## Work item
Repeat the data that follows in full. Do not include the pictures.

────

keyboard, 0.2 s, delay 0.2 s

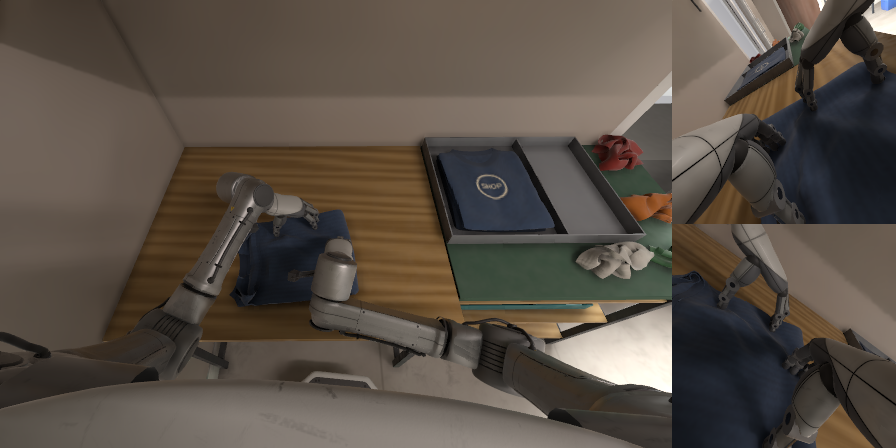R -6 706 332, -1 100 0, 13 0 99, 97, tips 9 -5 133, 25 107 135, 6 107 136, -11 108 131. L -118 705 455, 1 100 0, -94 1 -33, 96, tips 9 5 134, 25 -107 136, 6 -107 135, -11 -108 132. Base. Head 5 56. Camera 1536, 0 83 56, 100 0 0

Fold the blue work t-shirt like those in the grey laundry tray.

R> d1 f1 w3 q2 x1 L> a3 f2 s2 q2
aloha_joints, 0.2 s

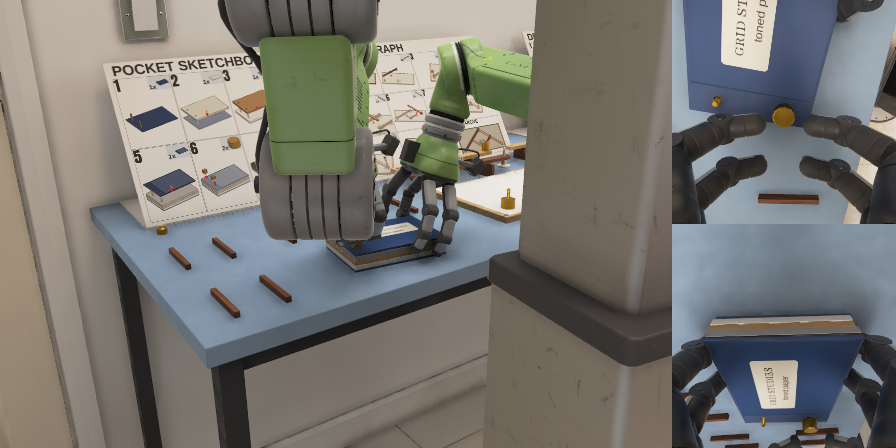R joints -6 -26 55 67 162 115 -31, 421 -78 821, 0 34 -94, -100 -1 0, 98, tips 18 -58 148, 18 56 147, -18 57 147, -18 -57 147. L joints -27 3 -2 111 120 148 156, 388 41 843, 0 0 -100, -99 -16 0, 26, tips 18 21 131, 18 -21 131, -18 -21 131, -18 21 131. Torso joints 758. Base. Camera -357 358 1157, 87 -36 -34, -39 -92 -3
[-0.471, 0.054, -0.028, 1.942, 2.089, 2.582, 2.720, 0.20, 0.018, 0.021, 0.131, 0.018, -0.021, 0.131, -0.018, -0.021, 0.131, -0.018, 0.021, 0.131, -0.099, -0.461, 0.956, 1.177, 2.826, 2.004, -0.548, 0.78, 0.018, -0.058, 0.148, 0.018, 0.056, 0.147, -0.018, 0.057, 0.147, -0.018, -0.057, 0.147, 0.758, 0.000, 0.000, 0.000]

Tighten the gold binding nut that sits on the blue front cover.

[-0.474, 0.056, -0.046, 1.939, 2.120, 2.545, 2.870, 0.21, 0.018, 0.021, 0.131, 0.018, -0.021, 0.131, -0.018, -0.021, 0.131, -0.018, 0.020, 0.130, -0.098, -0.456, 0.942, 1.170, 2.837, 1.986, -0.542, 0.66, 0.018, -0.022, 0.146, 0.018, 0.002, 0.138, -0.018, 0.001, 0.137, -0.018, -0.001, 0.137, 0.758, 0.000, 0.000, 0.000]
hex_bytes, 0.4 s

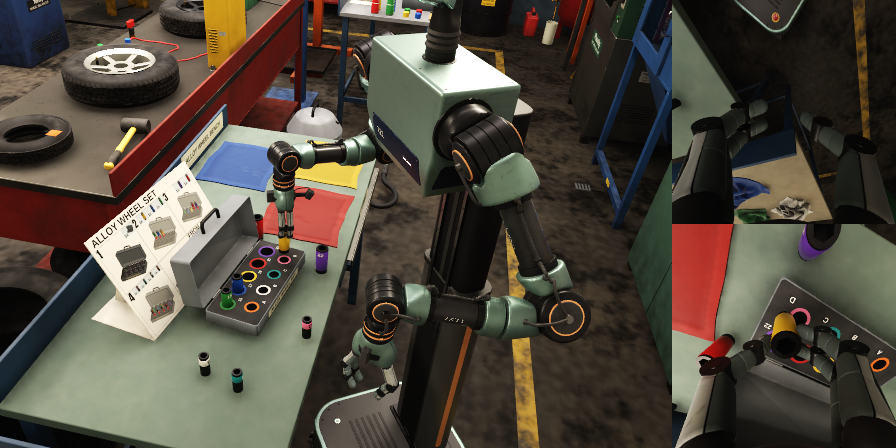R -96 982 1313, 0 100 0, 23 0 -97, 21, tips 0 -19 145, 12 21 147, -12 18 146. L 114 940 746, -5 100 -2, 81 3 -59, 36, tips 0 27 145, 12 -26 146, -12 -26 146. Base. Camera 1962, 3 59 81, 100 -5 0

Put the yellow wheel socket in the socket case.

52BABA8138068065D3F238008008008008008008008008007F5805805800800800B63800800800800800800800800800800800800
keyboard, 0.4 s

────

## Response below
keyboard, 0.2 s, delay 0.2 s

R -6 706 332, -1 100 0, 13 0 99, 97, tips 9 -5 133, 25 107 135, 6 107 136, -11 108 131. L -118 705 455, 1 100 0, -94 1 -33, 96, tips 9 5 134, 25 -107 136, 6 -107 135, -11 -108 132. Base. Head 5 56. Camera 1536, 0 83 56, 100 0 0

Fold the blue work t-shirt like those in the grey laundry tray.

R> d1 f1 w3 q2 x1 L> a3 f2 s2 q2
aloha_joints, 0.2 s

R joints -6 -26 55 67 162 115 -31, 421 -78 821, 0 34 -94, -100 -1 0, 98, tips 18 -58 148, 18 56 147, -18 57 147, -18 -57 147. L joints -27 3 -2 111 120 148 156, 388 41 843, 0 0 -100, -99 -16 0, 26, tips 18 21 131, 18 -21 131, -18 -21 131, -18 21 131. Torso joints 758. Base. Camera -357 358 1157, 87 -36 -34, -39 -92 -3
[-0.471, 0.054, -0.028, 1.942, 2.089, 2.582, 2.720, 0.20, 0.018, 0.021, 0.131, 0.018, -0.021, 0.131, -0.018, -0.021, 0.131, -0.018, 0.021, 0.131, -0.099, -0.461, 0.956, 1.177, 2.826, 2.004, -0.548, 0.78, 0.018, -0.058, 0.148, 0.018, 0.056, 0.147, -0.018, 0.057, 0.147, -0.018, -0.057, 0.147, 0.758, 0.000, 0.000, 0.000]

Tighten the gold binding nut that sits on the blue front cover.

[-0.474, 0.056, -0.046, 1.939, 2.120, 2.545, 2.870, 0.21, 0.018, 0.021, 0.131, 0.018, -0.021, 0.131, -0.018, -0.021, 0.131, -0.018, 0.020, 0.130, -0.098, -0.456, 0.942, 1.170, 2.837, 1.986, -0.542, 0.66, 0.018, -0.022, 0.146, 0.018, 0.002, 0.138, -0.018, 0.001, 0.137, -0.018, -0.001, 0.137, 0.758, 0.000, 0.000, 0.000]
hex_bytes, 0.4 s

R -96 982 1313, 0 100 0, 23 0 -97, 21, tips 0 -19 145, 12 21 147, -12 18 146. L 114 940 746, -5 100 -2, 81 3 -59, 36, tips 0 27 145, 12 -26 146, -12 -26 146. Base. Camera 1962, 3 59 81, 100 -5 0

Put the yellow wheel socket in the socket case.

52BABA8138068065D3F238008008008008008008008008007F5805805800800800B63800800800800800800800800800800800800
keyboard, 0.4 s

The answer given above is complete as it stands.